Figure 2. Logic Model of a PCMH Strategy Related to Email Communication
Source: Adapted from Petersen, Taylor, and Peikes. Logic Models: The Foundation to Implement, Study, and Refine Patient-Centered Medical Home Models, 2013, Figure 2.9
Expected changes in intermediate outcomes from enhanced email communications might include the following:
- Fewer but more intensive in-person visits as patients resolve straightforward issues via email
- Shorter waits for appointments for in-person visits
- More continuity of care with the same provider, as patients do not feel the need to obtain visits with other providers when they cannot schedule an in-person visit with their preferred provider
Ultimate outcomes might include:
- Patients reporting better access and experience
- Fewer ER visits as providers can more quickly intervene when patients experience problems
- Improved provider experience, as they can provide better quality care and more in-depth in-person visits
- Lower costs to payers from improved continuity, access, and quality
You should also track unintended outcomes that program designers did not intend but might occur. For example, using email could reduce practice revenue if insurers do not reimburse for the interactions and fewer patients come for in-person visits. Alternatively, increased use of email could lead to medical errors if the absence of an in-person visit leads the clinician to miss some key information, or could lead to staff burnout if it means staff spend more total time interacting with patients.

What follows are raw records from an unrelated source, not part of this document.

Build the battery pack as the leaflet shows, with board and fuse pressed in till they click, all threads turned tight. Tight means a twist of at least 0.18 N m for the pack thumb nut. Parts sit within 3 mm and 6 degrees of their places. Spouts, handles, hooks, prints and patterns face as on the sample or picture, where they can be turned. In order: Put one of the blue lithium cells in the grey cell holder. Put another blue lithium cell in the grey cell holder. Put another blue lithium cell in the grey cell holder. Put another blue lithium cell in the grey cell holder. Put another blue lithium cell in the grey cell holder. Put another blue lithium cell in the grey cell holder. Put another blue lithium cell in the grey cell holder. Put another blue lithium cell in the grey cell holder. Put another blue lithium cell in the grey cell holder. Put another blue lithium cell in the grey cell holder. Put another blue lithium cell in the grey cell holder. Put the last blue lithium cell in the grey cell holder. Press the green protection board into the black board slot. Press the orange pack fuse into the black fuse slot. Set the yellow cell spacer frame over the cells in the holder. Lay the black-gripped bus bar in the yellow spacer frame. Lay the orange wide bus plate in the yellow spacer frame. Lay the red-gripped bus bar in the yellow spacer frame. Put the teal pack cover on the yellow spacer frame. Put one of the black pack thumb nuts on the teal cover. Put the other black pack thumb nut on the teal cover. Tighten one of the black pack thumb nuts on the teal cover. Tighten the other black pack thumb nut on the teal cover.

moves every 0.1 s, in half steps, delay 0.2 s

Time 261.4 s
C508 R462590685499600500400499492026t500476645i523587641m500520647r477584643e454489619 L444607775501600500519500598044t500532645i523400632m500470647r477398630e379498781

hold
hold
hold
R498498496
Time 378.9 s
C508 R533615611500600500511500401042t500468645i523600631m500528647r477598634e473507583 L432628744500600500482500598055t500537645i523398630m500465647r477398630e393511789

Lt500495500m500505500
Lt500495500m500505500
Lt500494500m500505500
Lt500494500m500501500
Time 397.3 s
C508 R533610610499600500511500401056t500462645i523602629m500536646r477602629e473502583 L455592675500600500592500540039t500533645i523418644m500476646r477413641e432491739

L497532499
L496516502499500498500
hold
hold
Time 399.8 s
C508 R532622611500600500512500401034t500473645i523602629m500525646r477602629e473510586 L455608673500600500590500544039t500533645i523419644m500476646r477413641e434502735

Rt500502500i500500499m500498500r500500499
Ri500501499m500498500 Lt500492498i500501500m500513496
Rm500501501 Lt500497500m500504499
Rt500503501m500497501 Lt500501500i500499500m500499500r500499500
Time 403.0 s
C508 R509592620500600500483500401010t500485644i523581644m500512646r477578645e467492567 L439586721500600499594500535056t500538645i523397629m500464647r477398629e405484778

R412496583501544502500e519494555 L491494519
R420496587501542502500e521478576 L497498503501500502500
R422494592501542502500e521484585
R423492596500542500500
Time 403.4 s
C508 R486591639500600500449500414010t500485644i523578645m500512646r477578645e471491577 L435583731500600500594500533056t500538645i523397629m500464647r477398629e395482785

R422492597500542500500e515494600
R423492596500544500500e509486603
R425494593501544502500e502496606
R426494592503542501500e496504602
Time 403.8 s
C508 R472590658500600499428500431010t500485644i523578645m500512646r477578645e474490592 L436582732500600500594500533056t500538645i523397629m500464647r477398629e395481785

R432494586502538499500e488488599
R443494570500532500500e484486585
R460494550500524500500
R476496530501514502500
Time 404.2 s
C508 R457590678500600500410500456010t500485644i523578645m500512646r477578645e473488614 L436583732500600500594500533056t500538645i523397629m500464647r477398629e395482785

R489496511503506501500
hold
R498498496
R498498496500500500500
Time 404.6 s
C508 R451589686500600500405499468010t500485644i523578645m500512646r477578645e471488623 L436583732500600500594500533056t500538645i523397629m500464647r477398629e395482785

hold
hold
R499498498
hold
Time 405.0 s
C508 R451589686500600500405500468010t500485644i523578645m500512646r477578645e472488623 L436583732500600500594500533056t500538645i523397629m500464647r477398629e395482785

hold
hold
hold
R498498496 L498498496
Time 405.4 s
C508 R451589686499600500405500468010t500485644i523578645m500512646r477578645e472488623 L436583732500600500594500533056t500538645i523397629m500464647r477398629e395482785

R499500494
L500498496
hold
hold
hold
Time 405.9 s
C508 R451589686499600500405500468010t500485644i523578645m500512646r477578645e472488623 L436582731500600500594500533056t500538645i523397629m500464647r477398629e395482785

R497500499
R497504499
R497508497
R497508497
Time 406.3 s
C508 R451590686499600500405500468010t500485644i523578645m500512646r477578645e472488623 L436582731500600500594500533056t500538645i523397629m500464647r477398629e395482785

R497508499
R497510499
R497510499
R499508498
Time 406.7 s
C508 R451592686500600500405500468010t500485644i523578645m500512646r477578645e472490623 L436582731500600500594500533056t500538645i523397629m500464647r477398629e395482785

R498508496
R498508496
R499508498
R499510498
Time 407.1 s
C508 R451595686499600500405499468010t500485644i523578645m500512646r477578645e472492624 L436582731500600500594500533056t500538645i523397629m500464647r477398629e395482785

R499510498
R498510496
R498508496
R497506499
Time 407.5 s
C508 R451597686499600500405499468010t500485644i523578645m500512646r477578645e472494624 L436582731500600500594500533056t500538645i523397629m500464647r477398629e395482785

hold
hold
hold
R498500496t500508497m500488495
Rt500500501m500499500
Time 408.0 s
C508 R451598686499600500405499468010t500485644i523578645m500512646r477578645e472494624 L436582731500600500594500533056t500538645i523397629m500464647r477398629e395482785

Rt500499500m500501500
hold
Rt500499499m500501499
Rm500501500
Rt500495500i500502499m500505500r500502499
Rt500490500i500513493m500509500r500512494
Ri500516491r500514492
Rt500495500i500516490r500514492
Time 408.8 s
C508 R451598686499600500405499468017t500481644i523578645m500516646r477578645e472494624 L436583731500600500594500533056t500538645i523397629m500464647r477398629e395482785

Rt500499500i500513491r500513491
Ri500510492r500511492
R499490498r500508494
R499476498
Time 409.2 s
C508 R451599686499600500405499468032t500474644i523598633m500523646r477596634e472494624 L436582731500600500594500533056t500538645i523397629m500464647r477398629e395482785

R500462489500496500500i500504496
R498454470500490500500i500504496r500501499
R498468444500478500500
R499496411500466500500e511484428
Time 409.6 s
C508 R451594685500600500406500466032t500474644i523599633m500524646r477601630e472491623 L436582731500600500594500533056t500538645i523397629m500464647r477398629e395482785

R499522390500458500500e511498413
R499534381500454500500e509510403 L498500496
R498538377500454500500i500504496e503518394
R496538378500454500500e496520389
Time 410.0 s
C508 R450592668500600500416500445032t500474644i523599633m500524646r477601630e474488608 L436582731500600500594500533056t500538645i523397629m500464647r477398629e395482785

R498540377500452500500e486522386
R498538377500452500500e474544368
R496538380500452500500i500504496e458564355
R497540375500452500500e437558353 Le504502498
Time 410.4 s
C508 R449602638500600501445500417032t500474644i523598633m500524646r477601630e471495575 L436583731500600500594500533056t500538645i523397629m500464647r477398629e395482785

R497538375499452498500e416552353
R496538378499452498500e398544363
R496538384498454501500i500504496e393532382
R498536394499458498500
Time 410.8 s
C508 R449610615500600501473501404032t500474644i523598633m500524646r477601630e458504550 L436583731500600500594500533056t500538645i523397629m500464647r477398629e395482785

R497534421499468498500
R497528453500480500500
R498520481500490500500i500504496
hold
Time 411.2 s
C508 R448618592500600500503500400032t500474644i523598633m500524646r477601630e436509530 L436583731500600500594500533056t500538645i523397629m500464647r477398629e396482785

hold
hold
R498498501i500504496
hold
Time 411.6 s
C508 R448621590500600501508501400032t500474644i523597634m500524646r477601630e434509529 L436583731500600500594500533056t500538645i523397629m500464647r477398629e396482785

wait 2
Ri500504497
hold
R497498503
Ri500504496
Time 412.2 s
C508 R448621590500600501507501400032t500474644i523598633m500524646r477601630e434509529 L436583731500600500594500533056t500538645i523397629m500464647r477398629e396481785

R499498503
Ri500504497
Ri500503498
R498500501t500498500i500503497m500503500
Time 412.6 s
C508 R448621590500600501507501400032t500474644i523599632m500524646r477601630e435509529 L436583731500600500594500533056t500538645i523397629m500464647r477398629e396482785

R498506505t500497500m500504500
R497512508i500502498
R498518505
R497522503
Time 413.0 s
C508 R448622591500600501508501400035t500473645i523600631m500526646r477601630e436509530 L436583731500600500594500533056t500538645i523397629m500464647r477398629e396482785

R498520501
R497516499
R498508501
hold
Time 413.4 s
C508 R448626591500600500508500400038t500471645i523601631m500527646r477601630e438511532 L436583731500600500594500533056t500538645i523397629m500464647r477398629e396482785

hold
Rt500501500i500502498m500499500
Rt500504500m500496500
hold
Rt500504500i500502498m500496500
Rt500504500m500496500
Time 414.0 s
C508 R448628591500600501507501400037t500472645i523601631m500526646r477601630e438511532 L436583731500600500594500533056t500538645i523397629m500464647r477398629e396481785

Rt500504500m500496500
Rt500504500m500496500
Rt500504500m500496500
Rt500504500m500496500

Some contextual factors that might influence the ability of email interactions to affect intended and unintended outcomes include: whether patients have access to and use email and insurers reimburse for the interactions; regulations and patient concerns about confidentiality, privacy, and security; and patient copays for using the ER.
What outcomes are you interested in tracking? The following resources are a good starting point for developing your own questions and outcomes to track:
- The Commonwealth Fund’s PCMH Evaluators Collaborative provides a list of core outcome measures.
- The Consumer Assessment of Healthcare Providers and Systems (CAHPS®) PCMH survey instrument developed by AHRQ provides patient experience measures.